Abstract
In recent times, gunshot injuries of the maxillofacial area are challenge of modern medicine. The main causes are criminal injuries, the second is suicide attempts and the third is careless and ignorant handling of weapons. Maxillofacial gunshot injuries require proficiency to determine a suitable treatment plan and surgical intervention. Treatment in these patients is very challenging. Moreover, posttreatment infections are a serious problem in such cases. Thus, step‐by‐step surgery is essential to obtain a better result in these patients. The majority of maxillofacial gunshot wounds are caused by suicide attempts. Today the gunshot wounds were caused mainly by assaults (37.3%), followed by aggression (33.3%), attempted homicide (26.7%) and attempted suicide (2.7%). There was a predominance of the 21-to-30-year age group (38.7%) and the male gender (92%).

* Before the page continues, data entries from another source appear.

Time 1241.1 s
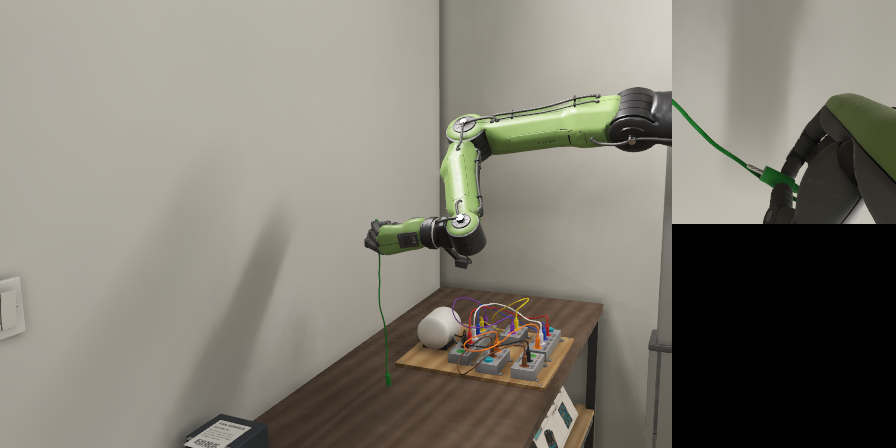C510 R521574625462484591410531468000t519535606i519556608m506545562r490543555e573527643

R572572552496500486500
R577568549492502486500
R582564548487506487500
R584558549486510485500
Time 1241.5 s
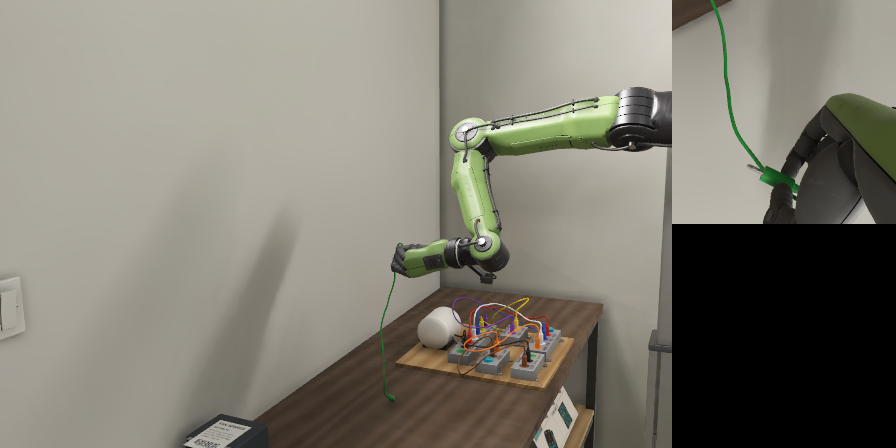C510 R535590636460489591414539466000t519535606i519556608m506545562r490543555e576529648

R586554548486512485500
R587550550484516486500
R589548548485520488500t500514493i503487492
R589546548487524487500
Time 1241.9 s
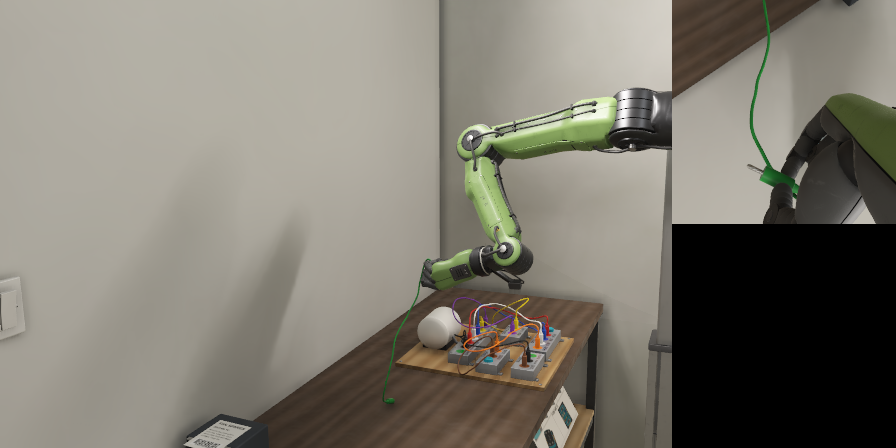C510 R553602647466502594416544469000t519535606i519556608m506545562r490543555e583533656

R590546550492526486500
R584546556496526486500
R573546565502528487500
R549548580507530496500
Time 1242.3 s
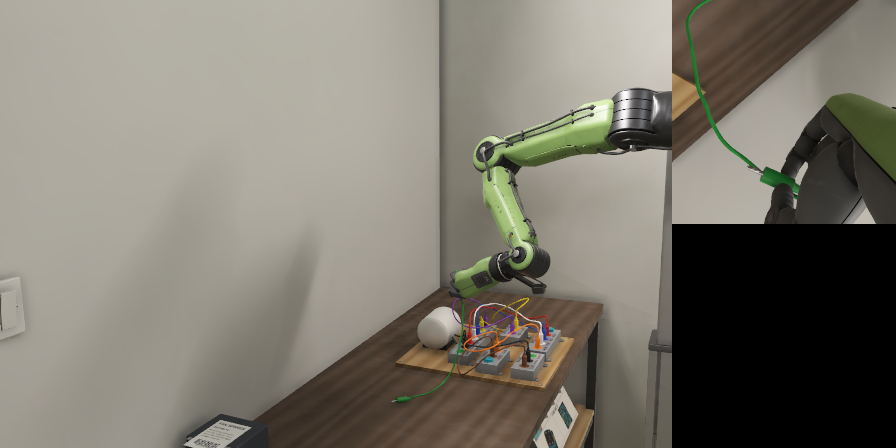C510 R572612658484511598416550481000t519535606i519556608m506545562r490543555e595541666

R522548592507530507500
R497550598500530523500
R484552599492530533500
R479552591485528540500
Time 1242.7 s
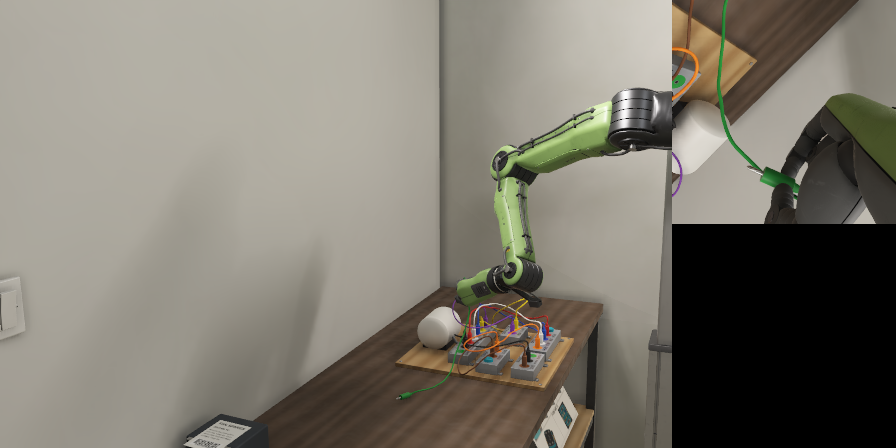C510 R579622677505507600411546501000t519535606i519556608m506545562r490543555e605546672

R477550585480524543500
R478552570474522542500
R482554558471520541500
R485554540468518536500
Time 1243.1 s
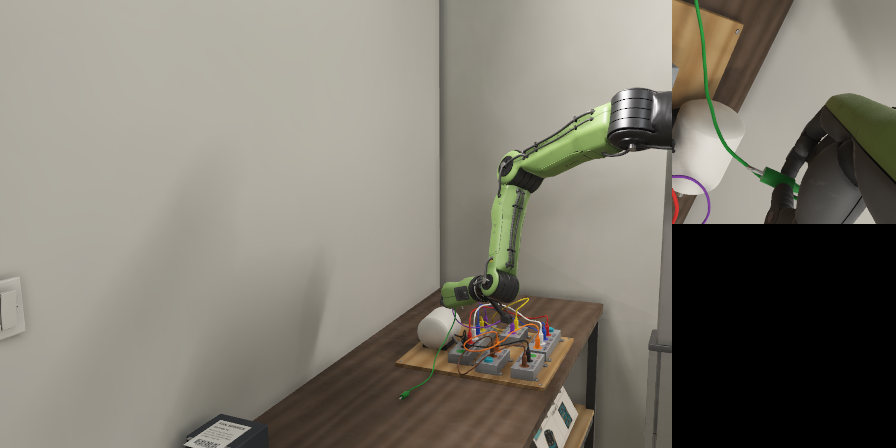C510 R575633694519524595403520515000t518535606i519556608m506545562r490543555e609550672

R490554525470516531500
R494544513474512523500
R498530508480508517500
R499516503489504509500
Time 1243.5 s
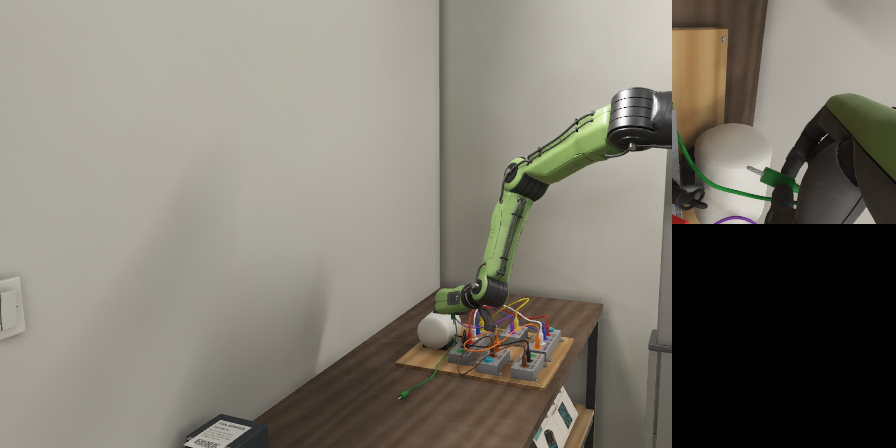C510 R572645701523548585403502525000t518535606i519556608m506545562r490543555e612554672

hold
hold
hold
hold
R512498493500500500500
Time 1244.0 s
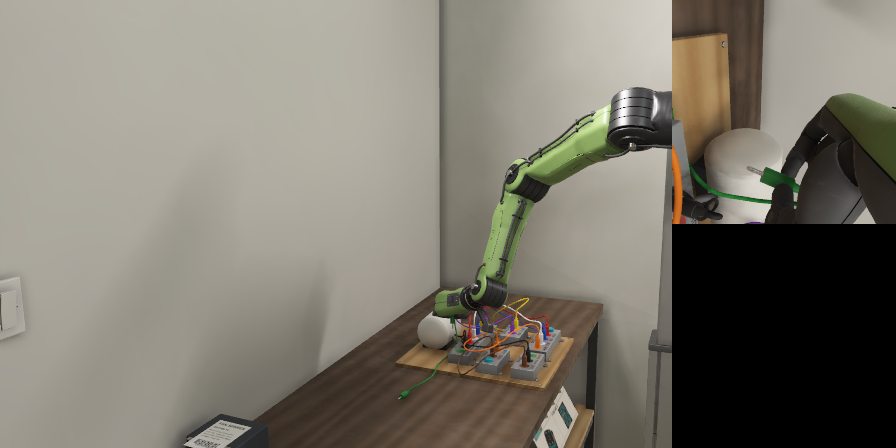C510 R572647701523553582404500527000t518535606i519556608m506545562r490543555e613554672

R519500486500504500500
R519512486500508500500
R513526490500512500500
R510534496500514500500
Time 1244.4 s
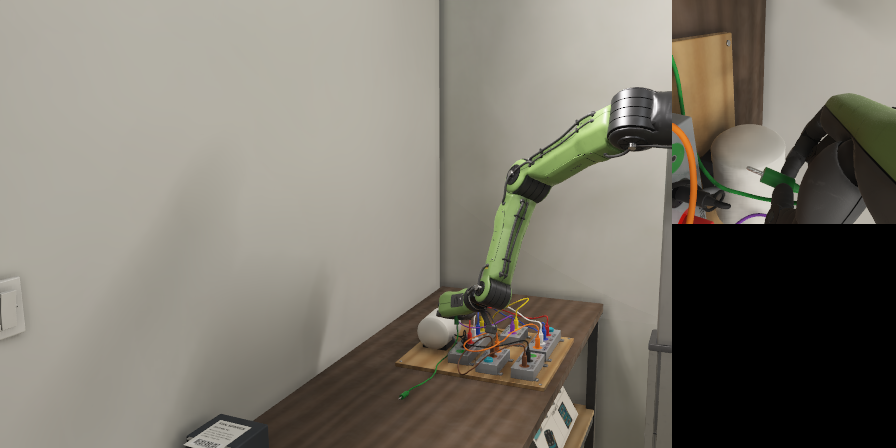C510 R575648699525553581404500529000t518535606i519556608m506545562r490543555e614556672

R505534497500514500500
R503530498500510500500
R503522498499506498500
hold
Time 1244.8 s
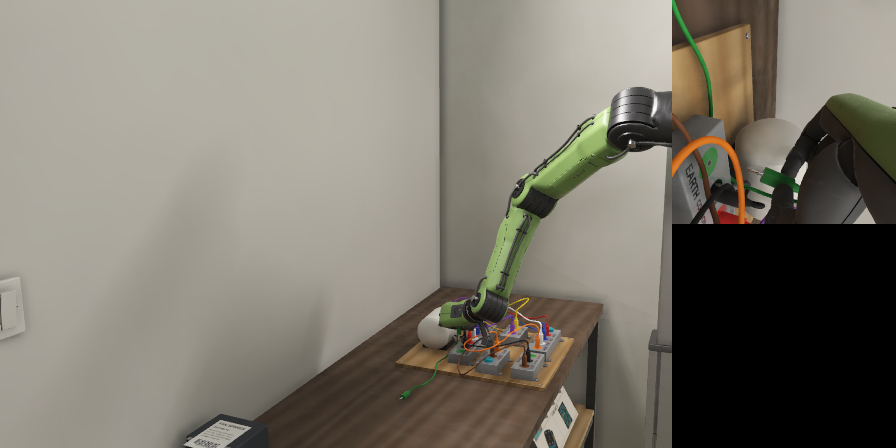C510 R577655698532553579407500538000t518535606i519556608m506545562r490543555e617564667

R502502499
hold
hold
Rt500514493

A case: it was a suicide attempt by smoothbore gun. A 38 years old man presented fracture of mandible, defect of soft tissues in the lower jaw, cheek and zygomatic area, with the presence of a large number of foreign bodies (buckshot). The most common clinical signs were pain, edema and trismus.
- With mandible fractures, paresthesia, increased salivation, malocclusion, bone exposure, deviation of mouth opening and premature contact were noted.
- When the zygomatic region was affected, otorrhagia, epistaxis, diplopia and paresthesia were noted.
- In maxillary fractures, Oro-antral and Oro-nasal communication predominated.
Finally, the operation was completed without any complications and ended with the desired result. The patient is currently undergoing rehabilitation and has been referred to a plastic surgeon for scar correction.
One of the important nuances of such clinical cases is that the patients suffer from the defects caused by severe facial injuries and avoid social interaction. Therefore, restoration of communicative and social function along with satisfactory aesthetic condition and restoration of other physiological functions (chewing, swallowing, speech, breathing) is a big challenge for maxillofacial surgeons today.
We agree that gunshot wounds of the maxillofacial area involve extensive damage and require a specific approach in terms of diagnosis and treatment. As for the healing process, its progress depends greatly on the anatomical-physiological features of the damaged area and the severity of the damage.